On This Day:England’s First Historian And The Fleeting Sparrow

In 686, plague broke out at a monastery in Jarrow, north-east England. There were only two survivors, one being a young boy who we now know as the Venerable Bede. He went on to write many books, and the one for which he is most famous, The Ecclesiastical History Of The English People gained him the title of ‘The Father Of English History’.

He died on this day in 735, and a few years ago I visited Durham Cathedral where he is buried, along with St.Cuthbert and the head of King and Saint Oswald.

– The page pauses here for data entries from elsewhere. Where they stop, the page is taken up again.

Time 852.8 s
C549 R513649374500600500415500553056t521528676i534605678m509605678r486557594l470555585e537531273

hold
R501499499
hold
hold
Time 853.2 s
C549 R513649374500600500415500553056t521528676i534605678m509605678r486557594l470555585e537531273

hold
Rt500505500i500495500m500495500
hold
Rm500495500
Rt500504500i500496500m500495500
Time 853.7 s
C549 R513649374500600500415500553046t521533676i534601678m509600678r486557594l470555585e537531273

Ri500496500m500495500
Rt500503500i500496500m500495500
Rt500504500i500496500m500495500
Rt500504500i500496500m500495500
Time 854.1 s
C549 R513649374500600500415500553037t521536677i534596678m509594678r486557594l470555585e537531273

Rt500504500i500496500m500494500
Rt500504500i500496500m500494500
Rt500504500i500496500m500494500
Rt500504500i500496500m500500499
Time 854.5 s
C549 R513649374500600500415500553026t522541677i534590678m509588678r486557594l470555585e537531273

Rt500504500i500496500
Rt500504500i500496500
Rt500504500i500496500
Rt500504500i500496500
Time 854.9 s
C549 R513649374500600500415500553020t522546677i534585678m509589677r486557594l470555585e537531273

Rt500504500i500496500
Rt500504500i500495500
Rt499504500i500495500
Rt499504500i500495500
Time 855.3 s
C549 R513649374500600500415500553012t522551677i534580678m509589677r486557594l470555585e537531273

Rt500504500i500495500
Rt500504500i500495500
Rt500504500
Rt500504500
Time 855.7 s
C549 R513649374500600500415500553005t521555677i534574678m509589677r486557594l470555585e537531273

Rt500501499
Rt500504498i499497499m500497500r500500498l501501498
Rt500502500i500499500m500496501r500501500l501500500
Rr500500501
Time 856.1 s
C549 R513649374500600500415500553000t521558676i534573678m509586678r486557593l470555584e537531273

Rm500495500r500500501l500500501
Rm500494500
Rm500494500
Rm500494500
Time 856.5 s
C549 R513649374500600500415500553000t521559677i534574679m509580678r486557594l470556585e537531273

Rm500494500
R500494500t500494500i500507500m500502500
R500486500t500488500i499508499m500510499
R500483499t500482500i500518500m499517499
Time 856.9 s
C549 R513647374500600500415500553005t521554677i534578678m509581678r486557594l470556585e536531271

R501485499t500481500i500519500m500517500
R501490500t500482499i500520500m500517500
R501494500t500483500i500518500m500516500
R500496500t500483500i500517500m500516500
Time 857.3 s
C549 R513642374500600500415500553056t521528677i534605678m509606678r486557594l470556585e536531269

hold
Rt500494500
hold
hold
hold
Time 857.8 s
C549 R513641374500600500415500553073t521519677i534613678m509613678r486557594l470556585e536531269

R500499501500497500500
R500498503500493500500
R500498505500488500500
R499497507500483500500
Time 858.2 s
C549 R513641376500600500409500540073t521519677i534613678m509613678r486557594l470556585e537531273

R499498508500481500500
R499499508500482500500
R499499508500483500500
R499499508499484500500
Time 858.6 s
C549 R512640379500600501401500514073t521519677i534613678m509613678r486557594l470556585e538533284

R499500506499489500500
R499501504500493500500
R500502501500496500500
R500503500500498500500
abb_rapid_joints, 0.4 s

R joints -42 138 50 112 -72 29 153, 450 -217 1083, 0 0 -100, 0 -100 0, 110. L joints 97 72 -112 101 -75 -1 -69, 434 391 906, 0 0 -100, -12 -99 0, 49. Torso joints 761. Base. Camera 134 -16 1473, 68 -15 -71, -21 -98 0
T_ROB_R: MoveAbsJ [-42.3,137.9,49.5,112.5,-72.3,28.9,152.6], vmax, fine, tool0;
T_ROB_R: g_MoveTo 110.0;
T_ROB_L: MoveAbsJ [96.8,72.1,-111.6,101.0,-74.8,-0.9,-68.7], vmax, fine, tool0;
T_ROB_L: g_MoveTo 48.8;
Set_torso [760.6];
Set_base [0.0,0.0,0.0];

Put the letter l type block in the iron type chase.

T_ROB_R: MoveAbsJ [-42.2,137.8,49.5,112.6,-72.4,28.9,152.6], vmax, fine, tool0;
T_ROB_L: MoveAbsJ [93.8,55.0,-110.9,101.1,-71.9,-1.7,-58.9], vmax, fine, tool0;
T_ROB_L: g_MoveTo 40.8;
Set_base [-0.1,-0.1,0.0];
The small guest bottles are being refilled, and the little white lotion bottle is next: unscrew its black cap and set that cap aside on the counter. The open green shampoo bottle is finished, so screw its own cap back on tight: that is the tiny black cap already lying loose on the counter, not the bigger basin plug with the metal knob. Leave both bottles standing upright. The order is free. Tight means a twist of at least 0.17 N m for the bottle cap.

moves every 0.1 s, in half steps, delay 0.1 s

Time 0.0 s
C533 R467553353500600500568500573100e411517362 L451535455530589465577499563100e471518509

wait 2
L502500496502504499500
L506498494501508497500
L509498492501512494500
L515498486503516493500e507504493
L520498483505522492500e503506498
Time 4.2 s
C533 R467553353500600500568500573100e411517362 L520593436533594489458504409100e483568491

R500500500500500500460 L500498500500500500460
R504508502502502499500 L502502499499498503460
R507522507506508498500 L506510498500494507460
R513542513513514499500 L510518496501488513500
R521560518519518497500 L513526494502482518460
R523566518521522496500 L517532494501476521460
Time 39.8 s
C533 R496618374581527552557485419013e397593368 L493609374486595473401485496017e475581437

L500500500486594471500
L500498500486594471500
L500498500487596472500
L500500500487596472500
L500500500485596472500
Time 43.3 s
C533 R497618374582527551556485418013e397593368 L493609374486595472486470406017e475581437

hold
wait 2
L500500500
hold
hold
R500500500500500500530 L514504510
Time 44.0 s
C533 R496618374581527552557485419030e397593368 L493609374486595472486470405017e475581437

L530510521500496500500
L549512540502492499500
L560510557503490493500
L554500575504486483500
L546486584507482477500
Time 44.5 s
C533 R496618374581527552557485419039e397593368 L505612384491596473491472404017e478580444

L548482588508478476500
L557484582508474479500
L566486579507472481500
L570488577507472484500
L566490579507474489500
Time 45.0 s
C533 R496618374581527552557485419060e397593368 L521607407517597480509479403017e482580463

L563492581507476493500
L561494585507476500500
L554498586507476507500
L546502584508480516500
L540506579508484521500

I’m one for deep and hypothetical conversations, especially in the wee small hours, and whenever the subject of our existence comes up, where we came from and where we are going to either end of this short life, the following passage of Bede’s always comes to mind. It reflects on the Christian faith when it was being presented for the first time to the people of early England:

Another of the king’s chief men signified his agreement with this prudent argument, and went on to say: “Your Majesty, when we compare the present life of man on earth with that time of which we have no knowledge, it seems to me like the swift flight of a single sparrow through the banqueting hall where you are sitting at dinner on a winter’s day with your thegns and counsellors. In the midst there is a comforting fire to warm the hall; outside, the storms of winter rain or snow are raging. This sparrow flies swiftly in through one door of the hall, and out through another. While he is inside, he is safe from the winter storms; but after a few moments of comfort, he vanishes from sight into the wintry world from which he came. Even so, man appears on earth for a little while; but of what went before this life or of what follows, we know nothing. Therefore, if this new teaching has brought any more certain knowledge, it seems only right that we should follow it.”

Today, in an older and more rooted England, if we call ourselves Christian or not, I love the image of that one, fleeting sparrow, passing through between storms.